„Deine Zeichnung stimmt nicht!“ sagt Dora, nachdem sie einen Blick auf mein Gekritzel geworfen hat. – „Ich weiß,“ wehre ich ab, „der Junge sitzt zu weit vorn und der Arm des anderen …“ – „Das meine ich nicht,“ flüstert mir Dora ins Ohr. – „Was denn?“ – „Du hast Miesepeter gezeichnet, dabei sind es nette Leute, die lachen und sich mögen.“
„Jetzt, wo du΄s sagst, Dora, sehe ich es auch,“ gebe ich leise zur Antwort. Tatsächlich sitzt da eine angenehme Tischgesellschaft. Zwei hübsche Frauen gehören noch dazu, die befinden sich dem Jungen gegenüber, der auf seinem Stuhl rumhängt. Ich habe sie weggelassen, weil ich sie kaum sehen konnte.

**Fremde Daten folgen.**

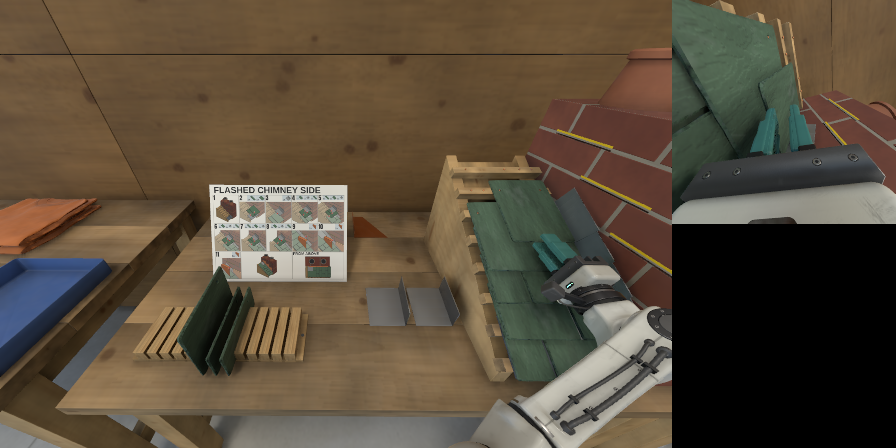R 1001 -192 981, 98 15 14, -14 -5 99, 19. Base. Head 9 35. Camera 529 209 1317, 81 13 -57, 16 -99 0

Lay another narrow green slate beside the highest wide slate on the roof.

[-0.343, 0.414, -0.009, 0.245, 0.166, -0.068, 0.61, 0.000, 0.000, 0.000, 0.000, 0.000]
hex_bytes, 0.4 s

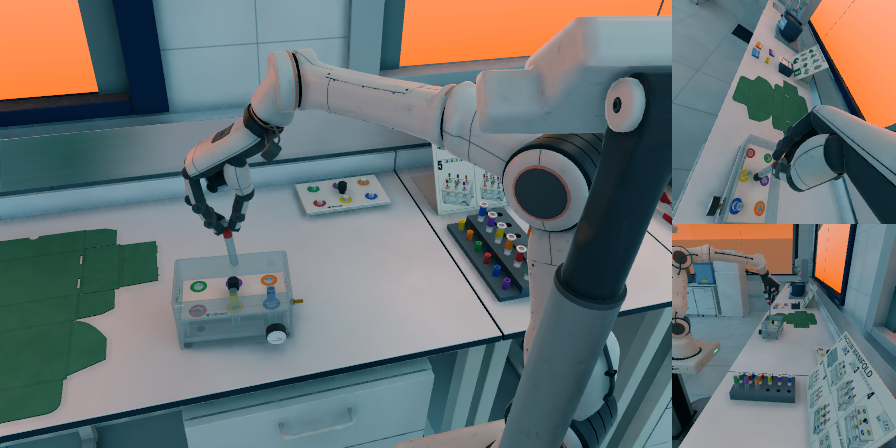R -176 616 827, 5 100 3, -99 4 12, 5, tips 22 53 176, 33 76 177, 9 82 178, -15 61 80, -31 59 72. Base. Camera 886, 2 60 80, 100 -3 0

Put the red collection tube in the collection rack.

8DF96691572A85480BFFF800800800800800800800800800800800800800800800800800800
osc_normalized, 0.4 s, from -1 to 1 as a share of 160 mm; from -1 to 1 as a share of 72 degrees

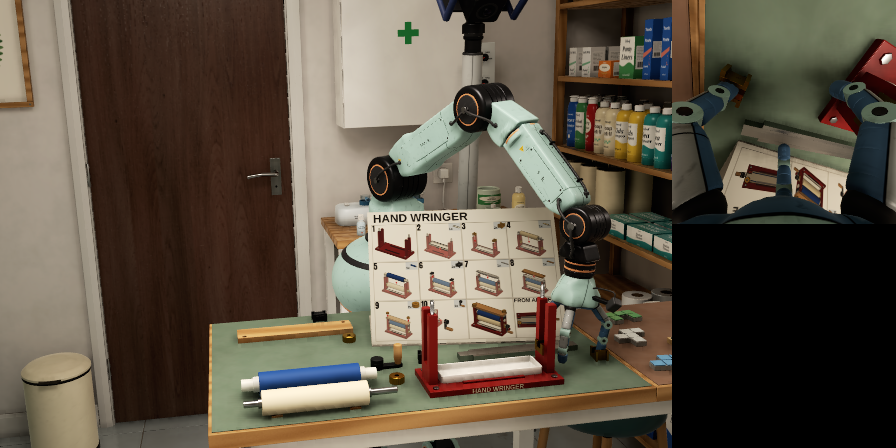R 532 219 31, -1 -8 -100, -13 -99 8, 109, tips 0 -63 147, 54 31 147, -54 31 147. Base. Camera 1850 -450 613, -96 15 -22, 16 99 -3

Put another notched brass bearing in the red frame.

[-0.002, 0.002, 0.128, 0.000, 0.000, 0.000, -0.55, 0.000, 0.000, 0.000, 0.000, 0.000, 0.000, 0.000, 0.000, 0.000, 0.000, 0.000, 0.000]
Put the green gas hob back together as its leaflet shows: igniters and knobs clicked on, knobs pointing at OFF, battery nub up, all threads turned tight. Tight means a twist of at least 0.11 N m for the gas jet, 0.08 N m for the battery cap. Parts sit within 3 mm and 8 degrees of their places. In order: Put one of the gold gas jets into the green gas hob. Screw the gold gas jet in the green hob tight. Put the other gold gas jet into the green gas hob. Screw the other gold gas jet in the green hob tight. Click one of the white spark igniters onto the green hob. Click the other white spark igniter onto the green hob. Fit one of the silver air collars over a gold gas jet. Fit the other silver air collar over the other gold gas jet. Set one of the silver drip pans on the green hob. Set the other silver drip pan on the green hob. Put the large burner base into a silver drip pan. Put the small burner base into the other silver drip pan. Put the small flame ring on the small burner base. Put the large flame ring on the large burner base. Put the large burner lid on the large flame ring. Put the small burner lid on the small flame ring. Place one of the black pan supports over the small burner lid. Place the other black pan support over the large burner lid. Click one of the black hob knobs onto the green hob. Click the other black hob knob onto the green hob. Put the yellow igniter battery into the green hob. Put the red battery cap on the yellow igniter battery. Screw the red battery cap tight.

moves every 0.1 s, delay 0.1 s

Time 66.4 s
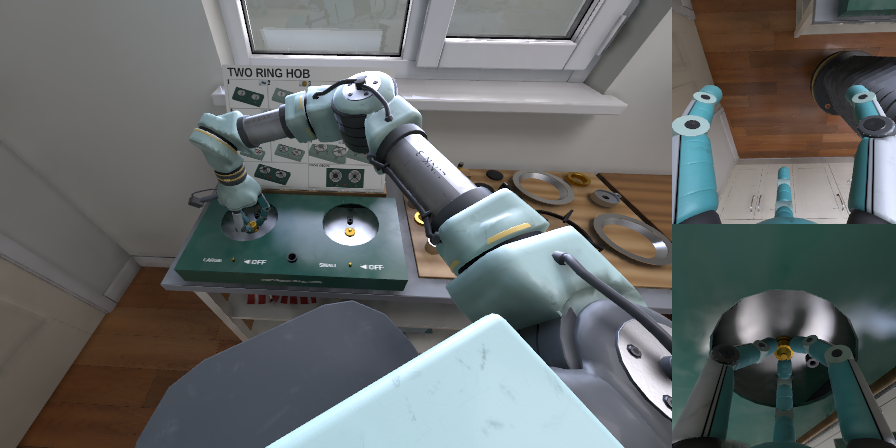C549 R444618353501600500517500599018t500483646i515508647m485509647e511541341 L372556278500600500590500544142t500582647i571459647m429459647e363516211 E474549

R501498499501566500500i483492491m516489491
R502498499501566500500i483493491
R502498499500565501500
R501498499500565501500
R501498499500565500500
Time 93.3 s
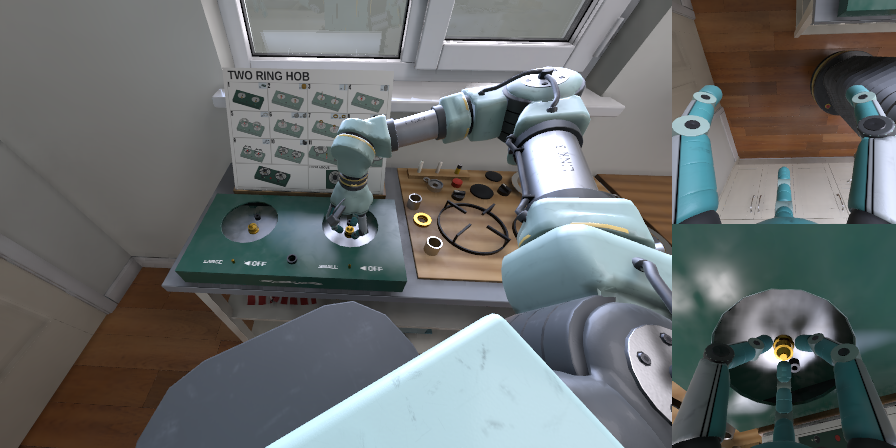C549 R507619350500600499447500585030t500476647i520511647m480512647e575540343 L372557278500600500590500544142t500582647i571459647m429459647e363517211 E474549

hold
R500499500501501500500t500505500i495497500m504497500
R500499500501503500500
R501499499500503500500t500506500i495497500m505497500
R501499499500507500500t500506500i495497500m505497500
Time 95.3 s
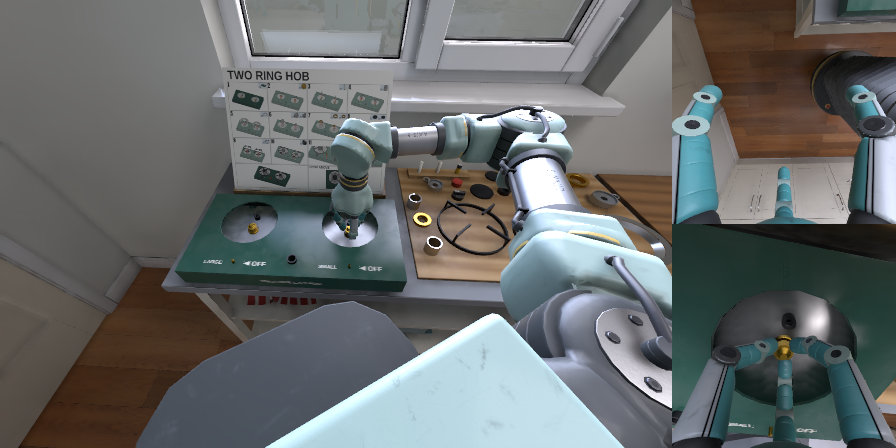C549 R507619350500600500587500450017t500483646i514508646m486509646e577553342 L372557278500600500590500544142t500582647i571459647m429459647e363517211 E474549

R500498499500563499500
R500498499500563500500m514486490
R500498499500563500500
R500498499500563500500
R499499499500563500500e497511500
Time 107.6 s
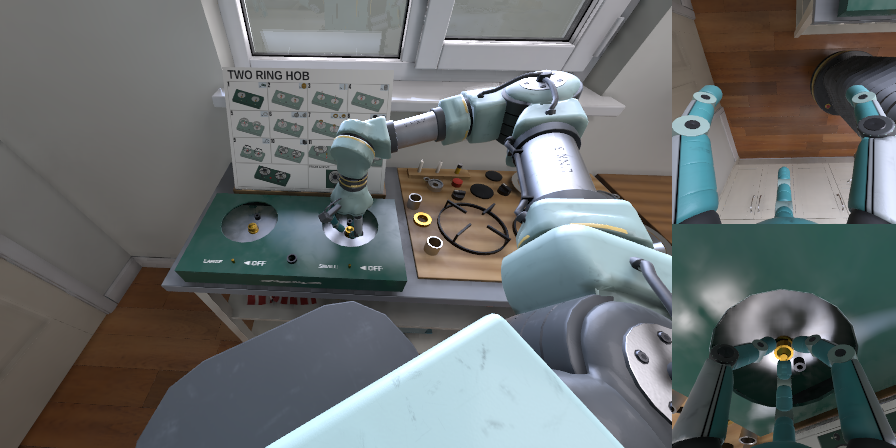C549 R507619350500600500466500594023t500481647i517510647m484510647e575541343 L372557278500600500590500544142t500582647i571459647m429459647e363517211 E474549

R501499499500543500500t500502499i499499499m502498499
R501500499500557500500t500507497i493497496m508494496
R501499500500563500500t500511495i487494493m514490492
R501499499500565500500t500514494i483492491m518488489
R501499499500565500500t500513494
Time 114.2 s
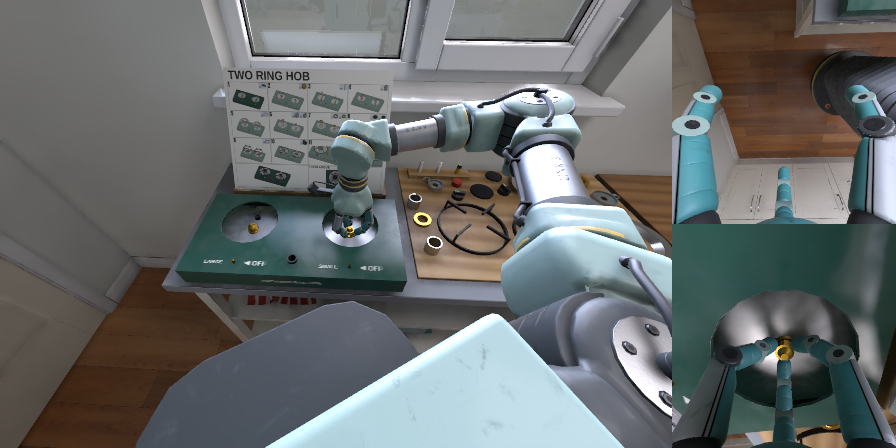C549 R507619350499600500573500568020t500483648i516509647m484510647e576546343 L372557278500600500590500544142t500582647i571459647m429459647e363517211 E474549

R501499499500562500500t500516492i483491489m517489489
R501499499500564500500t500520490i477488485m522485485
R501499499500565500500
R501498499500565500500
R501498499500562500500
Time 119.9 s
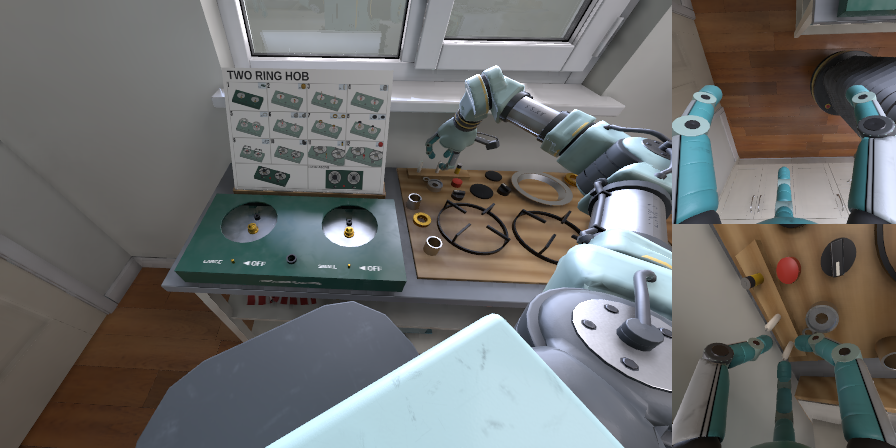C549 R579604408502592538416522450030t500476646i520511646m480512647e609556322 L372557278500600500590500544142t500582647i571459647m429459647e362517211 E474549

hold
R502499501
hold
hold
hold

Die Leute haben schon zuende gegessen. Zwischen den Erwachsenen gehen Reden hin und her. Verstehen kann ich sie nicht, aber ich sehe sie lachen, auf eine Weise, die mir gefällt. Die beiden Jugendlichen, ich schätze sie auf 13 bis 15, hören nun zu, wenden sich auch einander zu, mischen sich aber nicht ins Gespräch, das vor allem von dem lässig auf dem Stuhl hängenden Mann in gestreiftem Polohemd, in Rückenansicht, bestritten wird. Er scheint nicht zur Familie zu gehören, dürfte ein Freund sein, dessen Geschichten und Ansichten die anderen interessieren.

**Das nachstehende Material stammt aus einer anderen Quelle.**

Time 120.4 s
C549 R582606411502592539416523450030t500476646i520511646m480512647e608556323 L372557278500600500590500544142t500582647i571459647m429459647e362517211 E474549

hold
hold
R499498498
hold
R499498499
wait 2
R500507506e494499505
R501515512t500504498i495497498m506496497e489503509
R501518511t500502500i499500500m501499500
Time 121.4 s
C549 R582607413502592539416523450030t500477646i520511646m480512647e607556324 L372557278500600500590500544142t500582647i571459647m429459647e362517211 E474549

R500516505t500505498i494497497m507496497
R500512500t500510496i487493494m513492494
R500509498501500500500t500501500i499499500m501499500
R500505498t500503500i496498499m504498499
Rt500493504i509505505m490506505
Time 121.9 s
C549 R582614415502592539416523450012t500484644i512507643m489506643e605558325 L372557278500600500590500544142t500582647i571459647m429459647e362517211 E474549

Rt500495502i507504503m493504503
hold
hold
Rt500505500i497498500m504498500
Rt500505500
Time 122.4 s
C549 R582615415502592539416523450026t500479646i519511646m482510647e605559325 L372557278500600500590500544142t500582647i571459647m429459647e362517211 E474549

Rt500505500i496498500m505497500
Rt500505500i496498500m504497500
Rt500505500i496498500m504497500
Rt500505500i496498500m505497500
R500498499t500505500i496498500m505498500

All das bemerke ich jetzt. Vorher, als ich zeichnete, sah es für mich ganz anders aus: Mich reizte die Figur in Rückenansicht, dann fiel mir der Junge auf, der gelangweilt auf seinem Stuhl hing, den Arm hinter der Lehne herunterhängend. Der Junge daneben hob seinen Arm, streckte sich und gähnte. Mir schien, sie saßen nur da, weil sie mussten, während die Erwachsenen ihr Ding abzogen.
Nun ist die Skizze, wie sie ist. Ich versuche sie durch digitale Hilfsmittel zu interpretieren. Da sind die beiden Heranwachsenden in ihrer eigenen Welt, zum Rest der Szene haben sie keinen Bezug.
Da ist der ältere Mann im Polohemd, der nicht zur Familie gehört, ein „Niemand“ a la Odysseus vielleicht, der durch seine Erzählungen die Szene lässig beherrscht.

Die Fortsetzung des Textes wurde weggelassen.